Натаниэль схватил ее за руку и заставил остановиться. Коридор был заполнен кадетами, которые переходили из класса в класс непрерывным потоком, обтекая их.
– В чем это выражалось? Скажи нам.
– Ну это ведь очевидно, – сказала Хуэйфэнь. – Жак и Герцог были близки.
– Да, мы знаем.
– Нет. Очень близки. Как отец и сын. Жак верил во все, что ему говорил Герцог. Он принимал все, что тот говорил и делал, верил, что Ледюк все делает ради его блага. Жак доверял ему абсолютно.
– Какой отец будет так поступать со своим сыном? – спросил Натаниэль.
– Заставлять его приставлять пушку к виску и нажимать спусковой крючок? – уточнила Хуэйфэнь. – Для Ледюка речь никогда не шла о любви. Только о контроле. Ты имела это удовольствие несколько месяцев, а Жак – три года.
– Как и ты, – заметила Амелия.
– Можешь мне поверить, я в полной заднице, но это цветочки по сравнению с состоянием Жака. Герцог, он всегда был чокнутый, я его другим не видела. Я попала в ловушку, но Жак оставался близок с ним по своему выбору. Ледюк мог из него веревки вить, не сначала, но со второго года. Если бы он приказал Жаку убить другого кадета, Жак бы, наверно, убил.

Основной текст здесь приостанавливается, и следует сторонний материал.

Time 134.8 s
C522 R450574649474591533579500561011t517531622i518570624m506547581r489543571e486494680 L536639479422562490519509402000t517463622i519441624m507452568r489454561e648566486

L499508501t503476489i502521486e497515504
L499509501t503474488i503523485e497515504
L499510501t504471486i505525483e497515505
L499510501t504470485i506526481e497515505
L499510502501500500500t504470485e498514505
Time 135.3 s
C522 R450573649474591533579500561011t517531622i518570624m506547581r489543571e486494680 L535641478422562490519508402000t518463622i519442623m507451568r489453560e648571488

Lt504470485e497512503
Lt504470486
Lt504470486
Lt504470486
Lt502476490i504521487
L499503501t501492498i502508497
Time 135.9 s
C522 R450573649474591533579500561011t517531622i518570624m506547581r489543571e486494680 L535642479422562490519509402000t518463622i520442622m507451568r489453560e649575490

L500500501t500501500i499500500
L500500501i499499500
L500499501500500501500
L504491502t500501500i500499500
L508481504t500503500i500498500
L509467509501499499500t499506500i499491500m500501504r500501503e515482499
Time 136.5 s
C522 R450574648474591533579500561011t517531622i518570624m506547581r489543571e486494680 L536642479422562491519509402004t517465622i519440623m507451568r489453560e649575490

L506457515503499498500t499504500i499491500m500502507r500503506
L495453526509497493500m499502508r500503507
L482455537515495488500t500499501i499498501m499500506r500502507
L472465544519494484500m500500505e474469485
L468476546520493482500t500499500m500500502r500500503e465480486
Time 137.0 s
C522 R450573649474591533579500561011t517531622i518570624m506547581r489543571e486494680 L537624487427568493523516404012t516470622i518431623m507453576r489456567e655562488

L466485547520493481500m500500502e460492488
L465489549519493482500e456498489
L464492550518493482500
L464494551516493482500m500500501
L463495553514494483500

– Ты действительно в это веришь? – спросила Амелия.
Хуэйфэнь сжала губы и кивнула.
– А теперь, когда Ледюка нет? – спросила Амелия.
Но она знала ответ.
Жак остался без цели, без руководства. Ему больше не за что держаться. И он потерял себя.
– Жаль, вы не знали его прежде. Он был… – Хуэйфэнь поискала подходящее слово. – Великолепный. Умный и шутливый. Милый. Естественный лидер. Герцог видел это и уничтожил то, что в нем было. Потому что мог это сделать.
Хуэйфэнь говорила с таким ядом, что двое других переглянулись.
Глава сорок первая
– Входи. – Бребёф отступил назад от порога.
– Ты, кажется, не удивлен, Мишель, – заметил Гамаш.
Он пришел к Бребёфу сразу после разговора с Шарпантье, который был протеже и, возможно, самым большим успехом Мишеля Бребёфа.
– Я не то чтобы ждал тебя, но не могу сказать, что удивлен, – сказал Бребёф, показывая на кресло.
Арман Гамаш оглядел маленькую комнату, быстро фиксируя детали. За те месяцы, что Мишель работал в академии, Арман ни разу не зашел в его частную квартиру.
Он с удивлением увидел множество знакомых вещей. Семейные фотографии в рамках. Две картины, которые когда-то висели в доме Бребёфа.